Nicht hilfreich: Merkel und Seehofer an Bord der Titanic
Es hängt vor allem von Deutschland ab, ob die EU effektive Maßnahmen zur Abwehr der Massenmigration setzt. Aber leider ist es selbst ein Teil des Problems.
Der Konflikt zwischen Angela Merkel und ihrem Innenminister, Horst Seehofer, von der Schwesterpartei CSU hat etwas Gespenstisches. Es ist, als stritten sich an Bord der Titanic zwei Installateure darüber, wie sie ein tropfendes Wasserrohr reparieren könnten. Ob die deutsche Polizei Migranten an drei (!) Grenzübergängen zu Österreich kontrollieren und gegebenenfalls zurückschicken soll, ist nämlich von geradezu lächerlicher Geringfügigkeit.
Die sogenannte Sekundärmigration nach Deutschland, mit der Merkel und Seehofer fertigwerden müssen, ist die lecke Wasserleitung im Inneren des Schiffes. Die wirkliche Herausforderung aber besteht darin zu gewährleisten, dass die EU an den Stoßwellen der Massenmigration nicht ebenso zerbricht wie der Rumpf der Titanic an einem Eisberg.
Seit 1990 hat sich die Zahl der grenzüberschreitenden Migranten nahezu verdoppelt. Der Druck, der sich da immer schneller aufbaut, ist enorm. Vor fünf Jahren ergab eine weltweite Gallup-Umfrage, dass 630 Millionen emigrieren würden, falls sie dazu die Gelegenheit hätten.
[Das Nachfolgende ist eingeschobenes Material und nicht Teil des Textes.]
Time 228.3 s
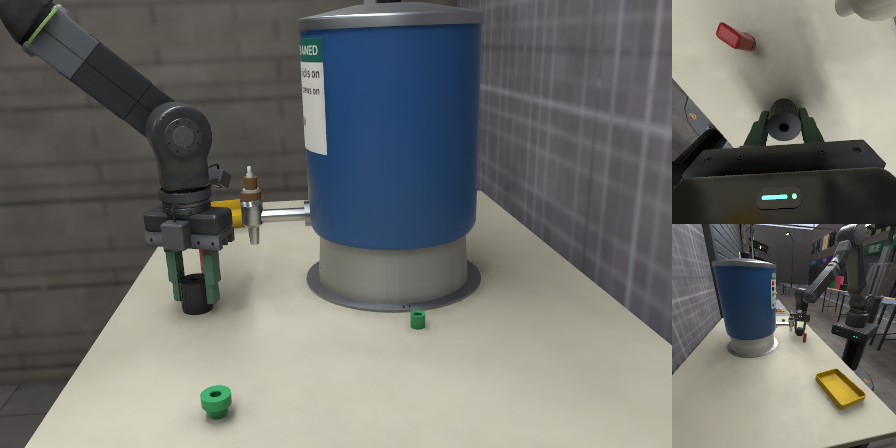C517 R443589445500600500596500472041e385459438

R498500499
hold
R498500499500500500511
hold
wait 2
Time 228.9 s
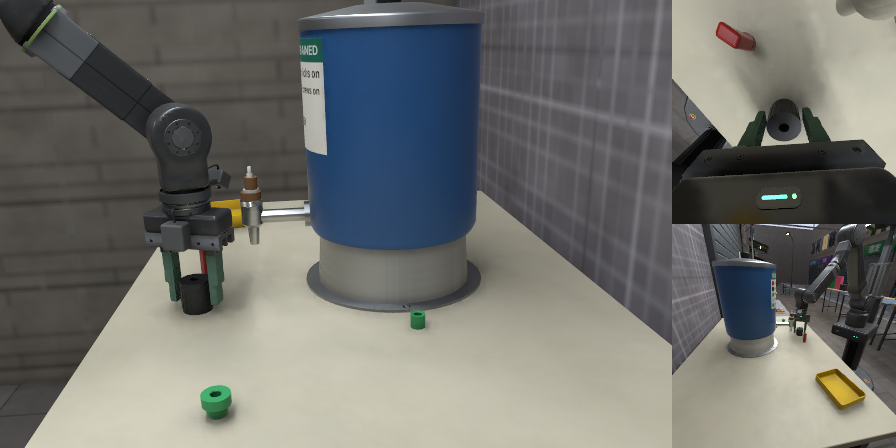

In der jetzt gerade veröffentlichten Umfrage waren es bereits 710 Millionen, das sind 14 Prozent der Weltbevölkerung. 147 Millionen gaben die USA als ihr Wunschziel an, 39 Millionen Deutschland, 35 Millionen Großbritannien. Allen Beschwichtigungen zum Trotz hält die Massenwanderung an – sie wird langsamer, wenn neue Barrieren errichtet werden, und sie nimmt sofort Fahrt auf, wenn Wege entdeckt werden, Barrieren zu umgehen.
Vergangene Woche berichtete die österreichische Außenministerin in einer Talkshow des ZDF vor sichtlich verblüfften deutschen Politikern über die Folgen der Aufhebung der Visumpflicht in Serbien für iranische Migranten. Die steigen jetzt in Belgrad in ein Flugzeug nach Deutschland. Dort rufen sie „Asyl“, und – Simsalabim! – das Tor zum Sozialparadies öffnet sich. Karin Kneissl hat recht, „2015 war kein Strohfeuer“. Es wird sich wiederholen, wenn die Schengen-Außengrenzen nicht wirksam gesichert werden. Die Migranten wollen nicht irgendwohin nach Europa, sie wollen nach Deutschland. Das liegt nicht nur an der fatalen Anordnung Merkels und ihres Adlatus Werner Faymann vom September 2015, die Grenzkontrollen zu sistieren. Diese nationales und europäisches Recht umgehende Entscheidung hat die Massenmigration zwar enorm beschleunigt, aber sie hat sie ebenso wenig verursacht wie das „freundliche Gesicht“der Kanzlerin auf Selfies von Syrern und Afghanen.
Anders als Österreich hat Deutschland bisher fast nichts zum Abbau der sozialstaatlichen Anreize unternommen. Zur Zeit versorgt es 1,41 Millionen Schutzberechtigte und Asylbewerber – mehr als Frankreich, Italien, Schweden, Österreich und Griechenland zusammen. Allein in Berlin leben mehr Asylbewerber als in ganz Griechenland. Man kann offene Grenzen haben, sagte der amerikanische Nobelpreisträger Milton Friedman, und man kann einen Sozialstaat haben, aber nicht beides zugleich. Solange Deutschland lockt, wird auch die Verteilung der Asylanten scheitern, ganz unabhängig von der Haltung der Visegrad-´Staaten.
Merkel will die Migration durch die Bekämpfung der Fluchtursachen eindämmen. Aber die Europäer können nicht ganz Afrika und den Nahen Osten retten. Es wäre schon viel gewonnen, wenn Berlin gegen die deutschen Schlepper-NGO-Hilfsorganisationen einschritte, die mit ihren Schiffen Zehntausende Migranten nach Europa bringen. Aber statt sie wegen Beihilfe zum Menschenschmuggel vor Gericht zu stellen, gelten sie als Helden.
Antrainierte Schuldkomplexe und multikulturelle Verdummung haben ein Meinungsklima entstehen lassen, das rationale politische Lösungen immens erschwert. Ohne Deutschland gibt es keine Lösung, aber Deutschland ist leider auch Teil des Problems. Merkels Rücktritt wäre sicher hilfreich – aber nur, wenn dann auch wirklich der Kurs korrigiert wird.